TYLER, Texas (KLTV) - On Monday evening, Robert Denton was crossing State Highway 154 to get his mail.
“He was walking across the street to the mailbox and tripped and fell and was knocked unconscious,” said Cindy Guyon, Robert’s daughter. “The first car, luckily, saw him fall, but the second car was angry because she slammed on her brakes and he flew around her.”
Guyon saw the incident happen and said they’ve been trying to get the mailboxes on their street moved for a while now.
“We’ve tried to get the mailboxes moved, but they aren’t interested unless they took a petition,” said Guyon. “He asked for all the mailboxes on this side to be moved, but the post office said a petition would be the only way to do it.”
She posted on Facebook about the incident and learned of many others on the same highway having the same issues; including Debra and Eddie Strachan.
“He walked up the hill and fell right in the middle of the road,” said Debra. “Fortunately, he wasn’t unconscious or anything, he was able to get himself up before any traffic came through.”
Debra said they’ve both gotten notes of medical hardship from their doctors requesting the mailboxes be moved to their side of the highway and given them to the post office.
But, they said nothing has been done for almost two years.
“If that is a possibility, which it must be, why can’t a carrier go up one side and down the other and if that can’t be done I don’t understand why the hardship case has to take so long and why it’s not being acted upon,” said Debra. “We’ve gone through their process, what they’ve requested and they haven’t acted on it.”
In February of last year, Debra’s next door neighbor died while crossing to get the mail.
“Bella and I had gone to the end of the driveway so she could check the mail and she got out of the truck to check the mail,” said Deanna Smith, Debra’s nest-door neighbor. “She never looked and she was hit by a car.”

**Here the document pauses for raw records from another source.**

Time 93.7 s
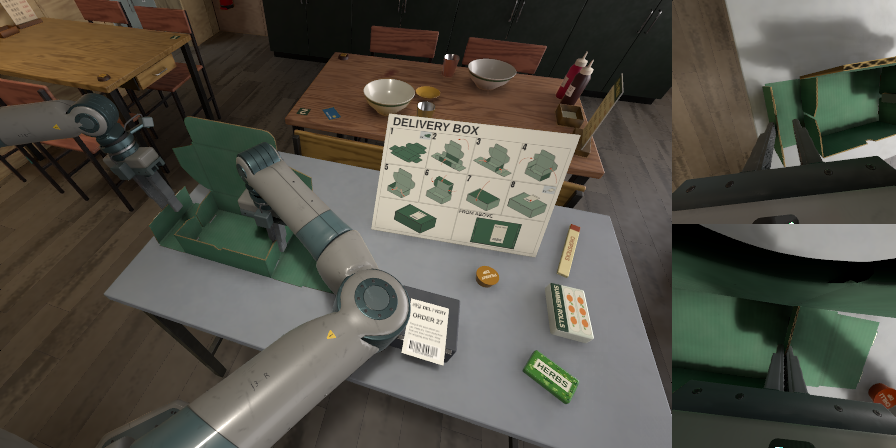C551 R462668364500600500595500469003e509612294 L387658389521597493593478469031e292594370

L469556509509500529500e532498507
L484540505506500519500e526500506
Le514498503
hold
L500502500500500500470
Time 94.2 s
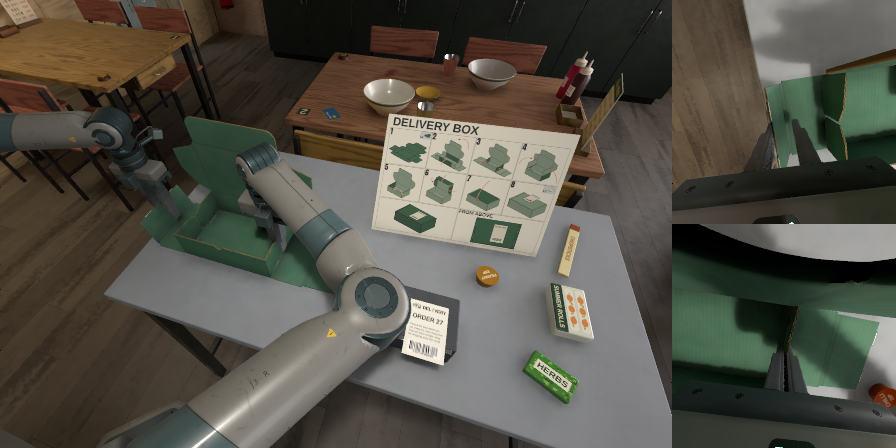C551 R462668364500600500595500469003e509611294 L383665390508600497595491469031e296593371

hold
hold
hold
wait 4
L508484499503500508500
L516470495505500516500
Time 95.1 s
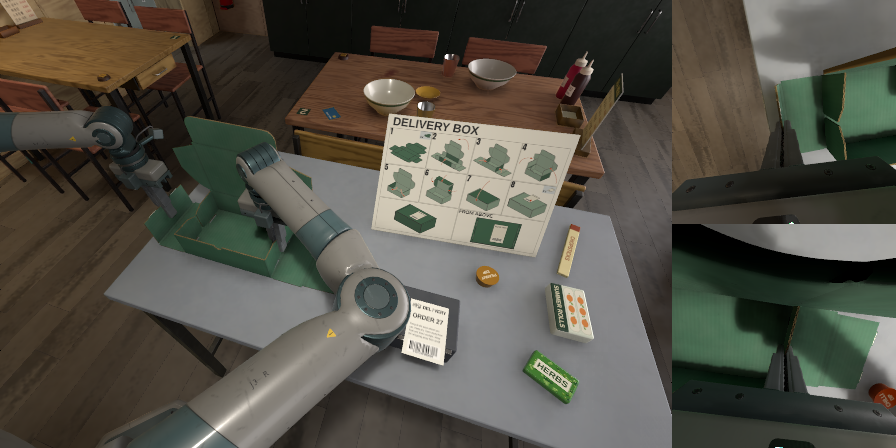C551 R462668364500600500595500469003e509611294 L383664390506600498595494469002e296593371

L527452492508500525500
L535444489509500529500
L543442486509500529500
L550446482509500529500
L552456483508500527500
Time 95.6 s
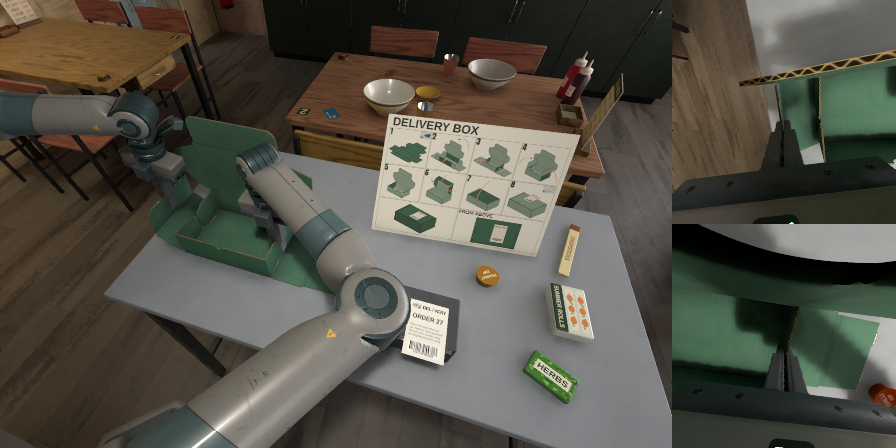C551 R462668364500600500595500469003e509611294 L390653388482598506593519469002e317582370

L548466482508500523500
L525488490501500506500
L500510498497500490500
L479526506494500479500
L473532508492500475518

Smith said no one was really at fault in her daughter’s death, so it was forgivable, but she said often it isn’t an accident.
“We can’t predict what the person driving the car is doing and we go to cross that road and somebody isn’t paying attention it puts our lives in jeopardy,” said Smith. “So, I wish and hope they can do something to protect that.”
Smith said she understands moving the mailboxes may add some extra work to the mail carriers, but she hopes the post offices will prioritize the safety of the homeowners.
Guyon said she and her family are going to start a petition to have the mailboxes moved by their house in Big Sandy.
Debra and her husband plan to go to their congressman next, if the petition doesn’t help out.